= Lord Grizzly =

1954 biographical novel by Frederick Manfred

First edition (publ. McGraw-Hill)

Lord Grizzly is a 1954 biographical novel by Frederick Manfred. It was part of his Buckskin Man Tales series of five novels. It was Manfred's first novel published under his new pen name, with his prior seven novels published under the name Feike Feikema. A screenplay was written by the husband of the author's daughter Freya, but no film was ever produced. The novel was a bestseller and it was a finalist for the National Book Award in 1955.

==Plot==
It describes the survival ordeal of a real mountain man, Hugh Glass, who was attacked by a bear and abandoned in the wilderness by his companions (a young Jim Bridger and John S. Fitzpatrick), on the assumption he could not possibly live. Glass, with a broken leg and open wounds, had to crawl most of the way to Fort Kiowa to reach safety. When crawling back, Hugh could only dwell on revenge to the men who abandoned him.

==History==
Manfred previously wrote seven novels from 1944 to 1951, under the name Feike Feikema, and they received poor reception.
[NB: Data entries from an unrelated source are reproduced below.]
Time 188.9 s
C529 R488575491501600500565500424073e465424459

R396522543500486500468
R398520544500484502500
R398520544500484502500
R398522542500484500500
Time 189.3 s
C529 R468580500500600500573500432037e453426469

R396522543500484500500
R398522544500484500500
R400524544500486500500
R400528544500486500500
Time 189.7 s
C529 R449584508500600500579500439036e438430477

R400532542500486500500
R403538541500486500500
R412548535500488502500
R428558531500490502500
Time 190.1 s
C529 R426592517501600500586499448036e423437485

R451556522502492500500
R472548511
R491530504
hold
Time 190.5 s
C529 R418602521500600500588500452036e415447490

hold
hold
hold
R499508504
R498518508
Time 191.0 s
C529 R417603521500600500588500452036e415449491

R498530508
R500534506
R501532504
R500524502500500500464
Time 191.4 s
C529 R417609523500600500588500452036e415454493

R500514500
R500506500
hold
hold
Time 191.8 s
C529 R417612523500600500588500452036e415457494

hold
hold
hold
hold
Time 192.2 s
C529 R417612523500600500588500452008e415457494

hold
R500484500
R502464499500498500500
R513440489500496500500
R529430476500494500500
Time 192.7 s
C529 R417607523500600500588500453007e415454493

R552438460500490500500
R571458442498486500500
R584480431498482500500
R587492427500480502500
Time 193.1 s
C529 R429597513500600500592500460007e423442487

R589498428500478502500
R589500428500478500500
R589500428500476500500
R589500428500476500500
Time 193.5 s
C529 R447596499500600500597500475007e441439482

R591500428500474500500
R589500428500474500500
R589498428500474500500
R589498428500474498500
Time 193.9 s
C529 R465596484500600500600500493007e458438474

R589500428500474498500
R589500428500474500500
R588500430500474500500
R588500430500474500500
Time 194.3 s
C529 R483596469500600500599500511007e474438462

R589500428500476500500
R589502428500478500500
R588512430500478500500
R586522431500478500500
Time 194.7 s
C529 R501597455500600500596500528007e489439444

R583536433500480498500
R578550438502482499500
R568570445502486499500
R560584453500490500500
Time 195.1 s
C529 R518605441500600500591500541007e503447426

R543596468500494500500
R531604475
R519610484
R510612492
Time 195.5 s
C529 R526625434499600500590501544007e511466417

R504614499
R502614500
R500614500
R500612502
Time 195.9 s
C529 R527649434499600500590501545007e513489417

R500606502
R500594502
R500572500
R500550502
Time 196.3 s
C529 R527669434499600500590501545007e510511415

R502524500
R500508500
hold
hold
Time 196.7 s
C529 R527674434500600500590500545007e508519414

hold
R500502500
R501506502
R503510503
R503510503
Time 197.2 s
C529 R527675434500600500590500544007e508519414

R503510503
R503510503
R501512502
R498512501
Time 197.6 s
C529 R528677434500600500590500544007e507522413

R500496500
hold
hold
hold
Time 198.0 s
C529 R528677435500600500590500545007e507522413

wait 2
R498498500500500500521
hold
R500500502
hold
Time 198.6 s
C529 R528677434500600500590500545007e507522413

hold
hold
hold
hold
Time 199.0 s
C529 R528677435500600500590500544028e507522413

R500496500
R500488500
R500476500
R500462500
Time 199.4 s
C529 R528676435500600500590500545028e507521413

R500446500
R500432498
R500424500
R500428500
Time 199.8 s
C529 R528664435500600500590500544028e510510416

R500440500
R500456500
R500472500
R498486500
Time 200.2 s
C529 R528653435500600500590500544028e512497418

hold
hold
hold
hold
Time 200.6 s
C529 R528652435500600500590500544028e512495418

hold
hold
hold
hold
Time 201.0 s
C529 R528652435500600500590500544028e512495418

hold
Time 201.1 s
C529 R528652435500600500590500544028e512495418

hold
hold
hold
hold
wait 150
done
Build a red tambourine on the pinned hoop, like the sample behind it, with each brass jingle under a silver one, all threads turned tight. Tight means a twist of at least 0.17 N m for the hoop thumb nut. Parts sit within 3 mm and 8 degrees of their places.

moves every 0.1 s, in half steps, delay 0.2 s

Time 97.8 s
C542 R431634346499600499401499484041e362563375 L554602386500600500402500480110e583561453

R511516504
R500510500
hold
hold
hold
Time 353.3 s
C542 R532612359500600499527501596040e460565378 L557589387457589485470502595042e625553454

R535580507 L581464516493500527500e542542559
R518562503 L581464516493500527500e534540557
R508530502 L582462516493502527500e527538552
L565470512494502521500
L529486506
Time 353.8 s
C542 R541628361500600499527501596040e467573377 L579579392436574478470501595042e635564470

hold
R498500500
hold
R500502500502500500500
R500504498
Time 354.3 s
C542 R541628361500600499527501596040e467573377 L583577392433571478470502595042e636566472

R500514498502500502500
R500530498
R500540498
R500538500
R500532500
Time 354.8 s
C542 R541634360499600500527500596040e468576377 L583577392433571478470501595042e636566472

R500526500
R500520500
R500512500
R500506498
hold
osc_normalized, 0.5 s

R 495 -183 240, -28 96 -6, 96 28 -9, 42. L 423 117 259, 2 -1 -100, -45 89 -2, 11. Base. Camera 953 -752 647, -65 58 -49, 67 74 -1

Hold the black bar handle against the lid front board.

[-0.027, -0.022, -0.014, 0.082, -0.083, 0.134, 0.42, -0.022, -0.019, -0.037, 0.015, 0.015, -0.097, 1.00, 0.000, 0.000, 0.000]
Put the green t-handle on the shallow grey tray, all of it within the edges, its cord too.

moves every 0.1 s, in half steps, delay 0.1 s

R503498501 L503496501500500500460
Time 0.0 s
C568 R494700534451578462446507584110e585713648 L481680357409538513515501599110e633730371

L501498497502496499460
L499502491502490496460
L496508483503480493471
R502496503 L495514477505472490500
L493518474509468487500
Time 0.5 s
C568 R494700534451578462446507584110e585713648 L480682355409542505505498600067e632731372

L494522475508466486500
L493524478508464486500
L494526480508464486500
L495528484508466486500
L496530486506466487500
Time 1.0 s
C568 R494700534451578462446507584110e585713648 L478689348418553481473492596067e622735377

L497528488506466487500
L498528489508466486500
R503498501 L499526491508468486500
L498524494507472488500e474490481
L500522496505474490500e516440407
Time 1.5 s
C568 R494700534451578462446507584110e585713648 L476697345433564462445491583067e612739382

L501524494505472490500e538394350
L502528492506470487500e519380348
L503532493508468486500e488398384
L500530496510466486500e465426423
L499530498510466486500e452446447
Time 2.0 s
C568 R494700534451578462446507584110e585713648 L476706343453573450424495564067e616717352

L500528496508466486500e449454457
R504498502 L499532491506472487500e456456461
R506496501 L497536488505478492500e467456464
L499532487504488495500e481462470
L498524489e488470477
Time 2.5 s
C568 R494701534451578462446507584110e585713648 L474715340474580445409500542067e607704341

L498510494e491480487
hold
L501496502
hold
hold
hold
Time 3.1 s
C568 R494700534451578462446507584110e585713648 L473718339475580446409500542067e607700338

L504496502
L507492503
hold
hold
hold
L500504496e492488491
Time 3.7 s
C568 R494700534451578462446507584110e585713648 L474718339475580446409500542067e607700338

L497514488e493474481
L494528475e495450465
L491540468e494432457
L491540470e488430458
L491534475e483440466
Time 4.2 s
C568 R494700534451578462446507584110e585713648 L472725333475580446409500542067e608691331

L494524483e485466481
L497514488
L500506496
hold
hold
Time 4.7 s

Due to his expanding family and debt, the author started a poll at a street corner in Minneapolis, Minnesota, in order to determine if changing his name would help improve the sale of his books. He legally changed his name to Frederick Manfred, but publishers continued to have no interest. Manfred asked a groceryman, milkman, and fuel seller in the neighborhood if he could pay them in a few months as a favor. Manfred returned to his writing and later wrote Lord Grizzly after doing much research. Part of Manfred's research for the novel was reading about life on the frontier during the 1880s, including reading around 60 books. Manfred created his own splint for his leg as Hugh Glass may have done after a bear broke Glass's leg during a fight. He inched along his backyard in Bloomington, Minnesota, as well as river bluffs, to act out what it would have been like for Glass. Since Glass only ate what he was able to catch without a weapon, Manfred ate ants, mice, grub worms, and grasshoppers. Manfred said that grasshoppers taste better than ants. Manfred journeyed across South Dakota along the Grand River to reach Chamberlain, South Dakota, where Fort Kiowa once was. A representative from a book publisher was interested in the novel and sent it in for printing. A pocket book company later bought the rights for the novel to be republished in 1956. The novel is part of Manfred's Buckskin Man Tales.

==Film==
The husband of Manfred's daughter Freya, Tom Pope, produced a screenplay for Lord Grizzly, but studios were not interested at the time due to it being a western. When the film The Revenant, based on the 2002 novel about Hugh Glass, was released, Manfred's daughter and her husband were sad that it was not based on Lord Grizzly.

==Reception==
Madison Jones of The New York Times wrote in reference to the five Buckskin Man Tales novels, "But the very best of these novels, and surely a Western classic, is Lord Grizzly." William Carlos Williams said, "I have never in my lifetime of reading about our West met with anything like it." Lord Grizzly was a bestseller, and a finalist for the National Book Award in 1955.